At this point I split out a tiny test case:

#include <stdio.h>
#include <stdlib.h>

typedef struct _node {
    struct _node *next;
    int value;
} Node;

int main (int argc, char **argv)
{
    Node *list, *node, *tail;
    int i;
    
    list = NULL;
    tail = (Node *) &list;
    
    for (i = 0; i < 10; i++) {
        node = malloc (sizeof (Node));
        node->next = NULL;
        node->value = i;
        
        tail->next = node;
        tail = node;
    }
    
    if (list == NULL)
        printf ("oops, list is null???\n");
    
    return 0;
}

I then built this test program using gcc -Wall -g -o list-test list-test.c. When I ran the program, no error.

Huh.

Luckily I thought to rebuild with -O2. This time when I ran my test program, it printed out the error I expected. The list was NULL.

Doing a bit of research suggests that gcc 4.4 has decided to enforce strict aliasing for -O2 and higher, which explains why it works without -O2.

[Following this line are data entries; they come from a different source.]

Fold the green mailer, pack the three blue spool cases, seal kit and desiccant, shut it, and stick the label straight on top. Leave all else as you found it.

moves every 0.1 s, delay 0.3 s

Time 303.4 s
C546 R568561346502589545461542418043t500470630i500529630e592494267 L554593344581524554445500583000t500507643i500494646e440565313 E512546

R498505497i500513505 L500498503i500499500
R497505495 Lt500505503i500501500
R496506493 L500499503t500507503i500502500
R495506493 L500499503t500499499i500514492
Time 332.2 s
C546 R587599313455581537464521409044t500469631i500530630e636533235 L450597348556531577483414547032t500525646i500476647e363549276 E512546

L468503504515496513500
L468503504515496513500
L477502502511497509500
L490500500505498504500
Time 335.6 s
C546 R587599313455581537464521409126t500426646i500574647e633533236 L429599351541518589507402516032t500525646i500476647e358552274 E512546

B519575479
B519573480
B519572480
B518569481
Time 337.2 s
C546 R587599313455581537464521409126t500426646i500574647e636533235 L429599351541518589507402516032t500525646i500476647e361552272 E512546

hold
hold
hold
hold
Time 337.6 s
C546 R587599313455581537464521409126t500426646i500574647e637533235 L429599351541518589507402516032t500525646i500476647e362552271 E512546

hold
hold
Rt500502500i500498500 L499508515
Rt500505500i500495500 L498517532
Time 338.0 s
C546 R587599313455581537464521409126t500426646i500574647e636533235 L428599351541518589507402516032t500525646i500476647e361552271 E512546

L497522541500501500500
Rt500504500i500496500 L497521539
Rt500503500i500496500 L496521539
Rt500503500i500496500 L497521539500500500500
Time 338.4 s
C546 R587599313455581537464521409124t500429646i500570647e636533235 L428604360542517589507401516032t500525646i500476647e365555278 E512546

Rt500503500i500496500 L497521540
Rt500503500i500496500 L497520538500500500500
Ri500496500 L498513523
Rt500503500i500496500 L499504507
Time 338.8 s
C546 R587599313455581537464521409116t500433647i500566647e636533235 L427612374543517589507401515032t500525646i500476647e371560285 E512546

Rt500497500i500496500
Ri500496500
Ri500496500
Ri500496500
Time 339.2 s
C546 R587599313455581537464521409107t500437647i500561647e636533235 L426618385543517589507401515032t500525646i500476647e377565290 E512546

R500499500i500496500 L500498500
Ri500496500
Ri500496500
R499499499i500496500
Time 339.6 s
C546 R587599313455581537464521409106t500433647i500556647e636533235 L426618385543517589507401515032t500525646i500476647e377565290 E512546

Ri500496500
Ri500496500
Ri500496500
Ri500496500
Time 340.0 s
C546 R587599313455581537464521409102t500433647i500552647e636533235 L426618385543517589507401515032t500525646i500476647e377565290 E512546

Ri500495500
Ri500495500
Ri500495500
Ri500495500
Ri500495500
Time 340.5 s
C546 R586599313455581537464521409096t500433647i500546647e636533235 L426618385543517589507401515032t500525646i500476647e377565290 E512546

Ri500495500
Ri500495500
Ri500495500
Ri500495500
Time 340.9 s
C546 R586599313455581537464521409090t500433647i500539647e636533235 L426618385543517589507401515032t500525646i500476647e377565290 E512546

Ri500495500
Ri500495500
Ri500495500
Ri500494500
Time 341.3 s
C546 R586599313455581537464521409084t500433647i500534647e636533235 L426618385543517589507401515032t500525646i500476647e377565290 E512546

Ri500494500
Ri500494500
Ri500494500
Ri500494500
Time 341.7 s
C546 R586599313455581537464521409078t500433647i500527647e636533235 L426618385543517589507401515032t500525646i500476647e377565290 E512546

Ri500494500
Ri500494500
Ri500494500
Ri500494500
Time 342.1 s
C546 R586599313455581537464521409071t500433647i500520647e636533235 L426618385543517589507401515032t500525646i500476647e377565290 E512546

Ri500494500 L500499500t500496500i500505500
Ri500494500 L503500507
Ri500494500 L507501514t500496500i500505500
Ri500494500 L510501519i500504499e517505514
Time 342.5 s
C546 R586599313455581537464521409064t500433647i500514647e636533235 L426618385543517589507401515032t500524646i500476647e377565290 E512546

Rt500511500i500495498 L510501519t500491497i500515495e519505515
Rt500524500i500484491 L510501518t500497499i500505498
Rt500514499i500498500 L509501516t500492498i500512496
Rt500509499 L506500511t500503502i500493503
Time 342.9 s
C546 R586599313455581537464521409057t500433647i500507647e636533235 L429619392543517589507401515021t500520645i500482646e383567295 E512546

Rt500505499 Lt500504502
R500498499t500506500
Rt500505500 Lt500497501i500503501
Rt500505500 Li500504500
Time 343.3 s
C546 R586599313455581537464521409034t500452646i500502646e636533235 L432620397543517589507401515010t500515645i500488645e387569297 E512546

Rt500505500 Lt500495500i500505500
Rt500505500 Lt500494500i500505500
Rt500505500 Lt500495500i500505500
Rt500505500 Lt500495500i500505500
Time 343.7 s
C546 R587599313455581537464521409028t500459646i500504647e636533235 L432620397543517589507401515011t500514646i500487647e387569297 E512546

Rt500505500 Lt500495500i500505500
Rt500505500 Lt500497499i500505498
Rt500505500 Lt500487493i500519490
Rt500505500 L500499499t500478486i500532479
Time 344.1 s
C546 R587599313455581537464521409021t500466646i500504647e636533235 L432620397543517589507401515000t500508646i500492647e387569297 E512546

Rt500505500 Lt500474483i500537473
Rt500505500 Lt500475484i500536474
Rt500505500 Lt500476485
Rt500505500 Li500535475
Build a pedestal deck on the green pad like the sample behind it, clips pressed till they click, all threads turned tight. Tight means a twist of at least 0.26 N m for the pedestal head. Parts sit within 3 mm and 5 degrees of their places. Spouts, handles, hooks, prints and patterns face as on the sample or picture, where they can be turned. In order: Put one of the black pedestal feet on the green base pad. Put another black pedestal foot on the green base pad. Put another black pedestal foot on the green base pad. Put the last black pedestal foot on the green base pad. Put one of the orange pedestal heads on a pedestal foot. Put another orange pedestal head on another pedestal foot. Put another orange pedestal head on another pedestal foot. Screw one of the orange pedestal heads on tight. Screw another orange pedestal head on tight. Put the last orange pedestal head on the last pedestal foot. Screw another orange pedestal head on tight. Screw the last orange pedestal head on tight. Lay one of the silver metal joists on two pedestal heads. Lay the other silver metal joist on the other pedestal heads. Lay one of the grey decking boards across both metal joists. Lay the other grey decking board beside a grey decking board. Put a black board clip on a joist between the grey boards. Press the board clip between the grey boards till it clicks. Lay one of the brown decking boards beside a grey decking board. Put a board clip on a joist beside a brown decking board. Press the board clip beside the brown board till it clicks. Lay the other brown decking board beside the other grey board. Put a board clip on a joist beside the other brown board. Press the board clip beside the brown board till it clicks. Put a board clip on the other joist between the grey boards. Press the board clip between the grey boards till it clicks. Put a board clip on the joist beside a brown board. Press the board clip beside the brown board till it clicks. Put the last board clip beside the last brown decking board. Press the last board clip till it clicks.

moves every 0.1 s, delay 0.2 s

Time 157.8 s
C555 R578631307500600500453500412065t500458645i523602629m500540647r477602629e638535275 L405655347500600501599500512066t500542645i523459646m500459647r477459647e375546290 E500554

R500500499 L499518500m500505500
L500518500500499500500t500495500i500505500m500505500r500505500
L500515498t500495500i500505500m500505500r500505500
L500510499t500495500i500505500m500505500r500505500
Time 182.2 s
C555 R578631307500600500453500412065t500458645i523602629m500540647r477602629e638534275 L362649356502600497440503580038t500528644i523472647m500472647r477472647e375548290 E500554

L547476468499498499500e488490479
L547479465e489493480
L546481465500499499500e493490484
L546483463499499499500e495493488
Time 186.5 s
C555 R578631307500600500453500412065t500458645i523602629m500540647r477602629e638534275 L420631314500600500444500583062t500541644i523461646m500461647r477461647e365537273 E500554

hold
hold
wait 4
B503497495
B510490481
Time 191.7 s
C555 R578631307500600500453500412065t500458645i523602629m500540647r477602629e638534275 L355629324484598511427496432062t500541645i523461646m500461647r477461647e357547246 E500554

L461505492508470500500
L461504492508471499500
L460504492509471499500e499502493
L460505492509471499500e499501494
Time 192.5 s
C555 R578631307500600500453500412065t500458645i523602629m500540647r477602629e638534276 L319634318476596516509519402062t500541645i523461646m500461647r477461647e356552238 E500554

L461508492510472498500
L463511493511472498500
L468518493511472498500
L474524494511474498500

Oddly enough, I get no strict aliasing warnings from gcc even when I use -Wall -O2.

So be warned... gcc 4.4 may break your perfectly valid code in mysterious ways.

Update: Looks like MySQL had similar problems and according to this article, it is suggested that the gcc developers have interpreted the c99 specification far too strictly.

Update 2: Josh's comment had an excellent explanation of the problem this code hits, so I thought I'd add it to my blog post for anyone who may otherwise miss his comment:

I imagine that gcc's aliasing thinks that dereferencing a Node* can only write to Node objects, so it won't have any effect on Node*s like list. Thus it thinks that list is never modified in that function, and it propagates the NULL constant throughout.

I also liked Josh's explanation of why the above code works (since a number of people have been confused by it already, I'll post that too):

The only reason it "works" in the -O0 case is because the next field happens to be the first field, as Fabian pointed out. The first time you write to tail->next, you're writing to &list with no offset, so list happens to get the value of node. When next does have an offset, then the value of list is not changed, but something else on the stack after it will be clobbered.

33 comments:

Fabian said...

Hmm I really had to think quite a while to figure out what the code was doing.
Which is probably because I program in C++ and C-style cast are frowned.

So is this really good programming style, relying on the memory layout of the node structure?

I mean it e.g. will also break immediately if you change the structure to:

typedef struct _node {
int x;
struct _node *next;
int value;
} Node;

So at least add a BIG note, the next pointer must be the very first member of the node struct.

Marcus Meissner said...

Your code is broken actually.

&list will give you a Node** pointer, not a Node* ...

Your initial setup of "tail" should be different, otherwise you might even overwrite random stack values.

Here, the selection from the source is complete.